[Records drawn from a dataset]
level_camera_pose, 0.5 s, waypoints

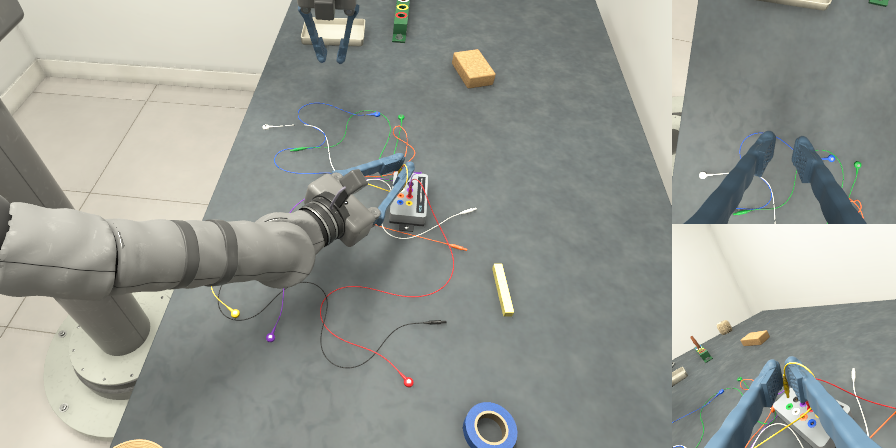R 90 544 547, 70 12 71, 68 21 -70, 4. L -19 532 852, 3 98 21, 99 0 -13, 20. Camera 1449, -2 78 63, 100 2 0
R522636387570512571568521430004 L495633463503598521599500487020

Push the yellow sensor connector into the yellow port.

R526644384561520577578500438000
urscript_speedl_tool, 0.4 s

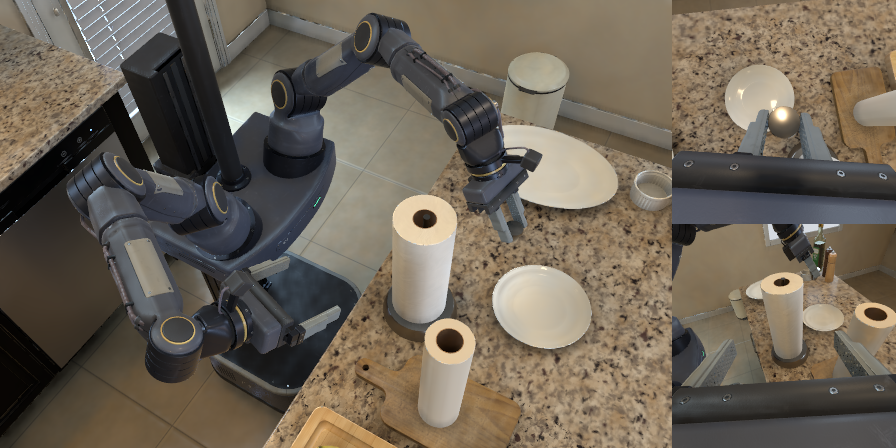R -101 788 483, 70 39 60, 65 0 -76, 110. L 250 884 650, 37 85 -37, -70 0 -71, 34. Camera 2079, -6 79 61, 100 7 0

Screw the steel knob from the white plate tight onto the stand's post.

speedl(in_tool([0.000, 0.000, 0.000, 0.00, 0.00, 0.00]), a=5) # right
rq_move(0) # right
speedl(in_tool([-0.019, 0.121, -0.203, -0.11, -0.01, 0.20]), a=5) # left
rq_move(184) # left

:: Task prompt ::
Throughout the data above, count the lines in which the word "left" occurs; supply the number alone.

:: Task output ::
2